My previous St Bernard-like ability to smell the smallest gas leak – gone.

For some poor souls, estimated at up to five million people in the US alone, this affliction is permanent and their inability to sniff out potential dangers has led some to consider training a “service dog” to alert sufferers to lifethreatening odours.

Self-help sheets advise anosmics to fit smoke alarms, have gas appliances regularly serviced, keep an eye on ‘“use by” dates on food and pay extra attention to personal hygiene.

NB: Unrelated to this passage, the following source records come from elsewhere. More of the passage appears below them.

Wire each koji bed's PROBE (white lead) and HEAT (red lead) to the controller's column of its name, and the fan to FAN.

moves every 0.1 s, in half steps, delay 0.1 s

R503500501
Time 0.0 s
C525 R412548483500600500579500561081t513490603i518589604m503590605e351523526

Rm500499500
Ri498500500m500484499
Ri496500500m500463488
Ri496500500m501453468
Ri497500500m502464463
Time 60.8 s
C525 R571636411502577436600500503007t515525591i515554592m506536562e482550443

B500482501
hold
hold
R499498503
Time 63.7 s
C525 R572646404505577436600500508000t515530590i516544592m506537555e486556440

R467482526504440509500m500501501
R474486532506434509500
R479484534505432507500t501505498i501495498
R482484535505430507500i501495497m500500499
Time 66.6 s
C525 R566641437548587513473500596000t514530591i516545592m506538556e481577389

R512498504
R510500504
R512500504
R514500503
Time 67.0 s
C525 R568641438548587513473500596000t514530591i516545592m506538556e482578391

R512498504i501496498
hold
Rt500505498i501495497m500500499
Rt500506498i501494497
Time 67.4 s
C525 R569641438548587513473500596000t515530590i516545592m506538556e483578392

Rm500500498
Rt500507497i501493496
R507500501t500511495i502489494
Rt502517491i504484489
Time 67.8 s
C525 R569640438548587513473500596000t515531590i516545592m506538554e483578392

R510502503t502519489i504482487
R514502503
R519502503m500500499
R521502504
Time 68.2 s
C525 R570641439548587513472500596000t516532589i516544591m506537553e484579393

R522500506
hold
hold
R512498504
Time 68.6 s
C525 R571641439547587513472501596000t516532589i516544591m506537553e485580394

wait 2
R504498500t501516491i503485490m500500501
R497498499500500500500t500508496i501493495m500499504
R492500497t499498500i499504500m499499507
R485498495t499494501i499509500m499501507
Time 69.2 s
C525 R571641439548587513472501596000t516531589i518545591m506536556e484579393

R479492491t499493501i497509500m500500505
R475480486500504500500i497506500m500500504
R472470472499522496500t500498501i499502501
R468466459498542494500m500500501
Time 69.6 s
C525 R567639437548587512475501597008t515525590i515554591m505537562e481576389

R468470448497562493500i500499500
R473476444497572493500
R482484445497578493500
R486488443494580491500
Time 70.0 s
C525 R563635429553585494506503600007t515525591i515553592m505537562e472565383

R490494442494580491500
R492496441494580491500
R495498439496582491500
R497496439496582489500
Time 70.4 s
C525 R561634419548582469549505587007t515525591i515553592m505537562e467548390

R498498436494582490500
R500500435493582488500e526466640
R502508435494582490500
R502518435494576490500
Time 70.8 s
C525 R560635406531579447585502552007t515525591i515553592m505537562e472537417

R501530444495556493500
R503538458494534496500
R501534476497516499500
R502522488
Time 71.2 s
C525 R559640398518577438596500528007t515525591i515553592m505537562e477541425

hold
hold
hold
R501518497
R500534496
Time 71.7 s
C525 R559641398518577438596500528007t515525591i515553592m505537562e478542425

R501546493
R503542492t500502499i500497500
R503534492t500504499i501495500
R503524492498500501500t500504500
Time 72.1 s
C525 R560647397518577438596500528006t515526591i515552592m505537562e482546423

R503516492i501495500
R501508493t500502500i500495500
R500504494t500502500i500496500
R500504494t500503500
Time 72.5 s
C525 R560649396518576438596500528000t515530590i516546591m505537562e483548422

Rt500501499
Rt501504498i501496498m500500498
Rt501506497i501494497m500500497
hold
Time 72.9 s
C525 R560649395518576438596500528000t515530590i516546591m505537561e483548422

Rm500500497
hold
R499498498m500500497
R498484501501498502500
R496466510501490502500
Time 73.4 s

Now, I don’t want to paint a completely gloomy picture of this. There are some advantages to not being able to smell. On a recent trip to Khalifa City, the children recoiled as they got out of the car and caught the stench of manure blowing from someone’s garden. I couldn’t smell a thing.

As I ushered the children into their friend’s house, their eyes watering, I started to think of all the jobs within which the olfactorally-challenged might thrive: rubbish collecting, muck-spreading, butcher, fishmonger – the list goes on.

My doctor says that in all likelihood my hyposmia is temporary and I should be firing on all olfactory receptors before long. In the meantime, spare a thought for the parosmic among us to whom perfectly anodyne things smell foul. Or the phantosmic, who smell things that are not there.

My sense of smell does kick in occasionally. That initial squirt of perfume, or coffee brewing. But it goes to show that often, you don’t realise how important something is until it’s gone. So wake up, smell the coffee and look after your nose.